Robert Fellmeth, executive director of the Center for Public Interest
Law at the University of San Diego and another staunch critic of
Schwarzenegger’s initial proposal, applauded the reversal.
"It’s a good sign," he said. "One of the things you have to do when
you’re a public official is, after something is vetted, reconsider and
change your mind if it doesn’t stand up to scrutiny. Not every idea is
a good one."
Ashley Snee, a Schwarzenegger spokeswoman, said the Republican governor
is looking forward to getting the Little Hoover Commission’s report
next week. "We’ve had eight hearings. He’s heard from members of his
Cabinet. We await the recommendations from Little Hoover," Snee said.
Under state law, a government reorganization such as the one Schwarzenegger was proposing must go to the commission for review.
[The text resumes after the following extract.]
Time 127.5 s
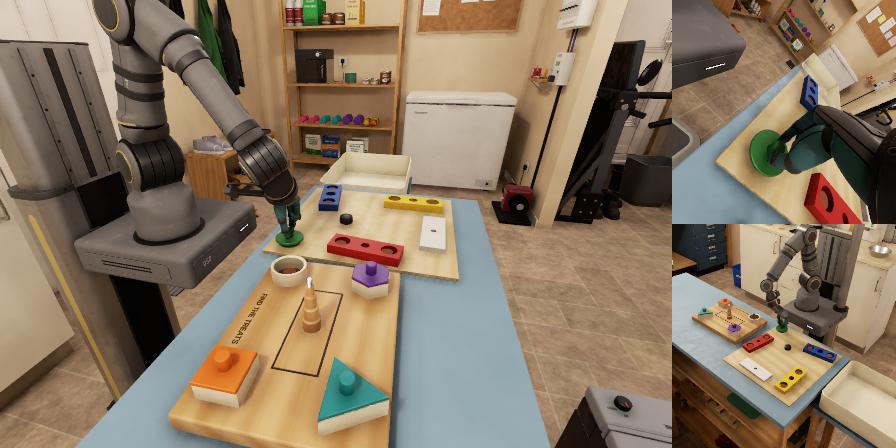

The governor could then submit the plan to the Legislature and it would
become law unless the Senate or the Assembly rejects it within 60 days.

Sources close to the governor said Schwarzenegger decided to pull back
because witnesses at last month’s Little Hoover hearings – both Holober
and Fellmeth testified – raised some valid concerns.
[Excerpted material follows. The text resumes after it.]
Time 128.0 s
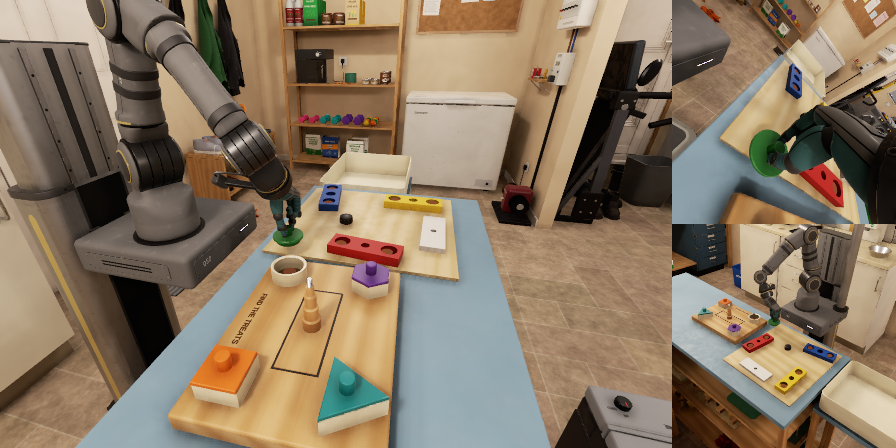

Critics in the hearings said abolishing such regulatory and licensing
entities as the California Medical Board, the Board of Registered
Nursing and the Board of Accountancy would make it harder for consumers
to get grievances investigated.
The move would also compromise public safety and make government more secretive, they argued.

Many of the 88 boards and commissions slated for elimination would have
been folded into the governor’s State and Consumer Services Agency,
which is run by a governor’s Cabinet appointee. Boards and commissions
also have members appointed by legislators and are subject to state
open-meetings laws that wouldn’t apply to regulatory functions of the
agency.
Schwarzenegger’s proposed government reorganization was one of the
first agenda items he identified in his initial State of the State
speech a year ago. The move almost immediately set off political
sparks.
"Every governor proposes moving boxes around to reorganize government,"
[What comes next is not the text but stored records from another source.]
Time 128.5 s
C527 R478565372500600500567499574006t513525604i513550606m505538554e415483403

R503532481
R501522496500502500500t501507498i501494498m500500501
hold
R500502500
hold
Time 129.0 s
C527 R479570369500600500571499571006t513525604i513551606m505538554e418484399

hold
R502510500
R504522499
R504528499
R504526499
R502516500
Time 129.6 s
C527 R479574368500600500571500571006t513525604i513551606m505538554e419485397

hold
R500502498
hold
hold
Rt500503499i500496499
Schwarzenegger said at the time. "I don’t want to move boxes around; I
want to blow them up."
State government, he added, was a "mastodon frozen in time and about as responsive."

He soon created the California Performance Review Commission, a panel
of 275 state workers who spent more than six months reviewing
California government and issued a 2,500-page document with more than
1,000 recommendations.
The CPR, as it came to be called, predicted savings of up to $32
billion over five years, but the Legislature’s budget analyst put the
potential benefit at less than half that amount. The administration
later backed away from the projection.
Critics complained that the commission’s work was done largely in
secret, without input from some of the targeted boards and commissions
but with direction from business interests objecting to what they say
are regulatory excesses.
Schwarzenegger, while praising the commission’s work in public,
privately said it took on too much. In January, he called on the
Legislature to implement just two aspects of the sweeping report – the
prison system restructuring and the closing of boards and commissions. Holober of the Consumer Federation said he is convinced that
Schwarzenegger retreated in the face of criticism because he is already
embroiled in controversy over his proposals to revamp education
funding, overhaul employee pensions, redraw legislative districts and
impose new spending controls.
"He doesn’t want to get into all those fights over boards and
commissions at the same time he’s taking on a fight with organized
labor, teachers, schoolchildren, retirees and others," he said. "I
guess he’s making a tactical retreat in hopes of restricting the
numbers of enemies he has to make at one time."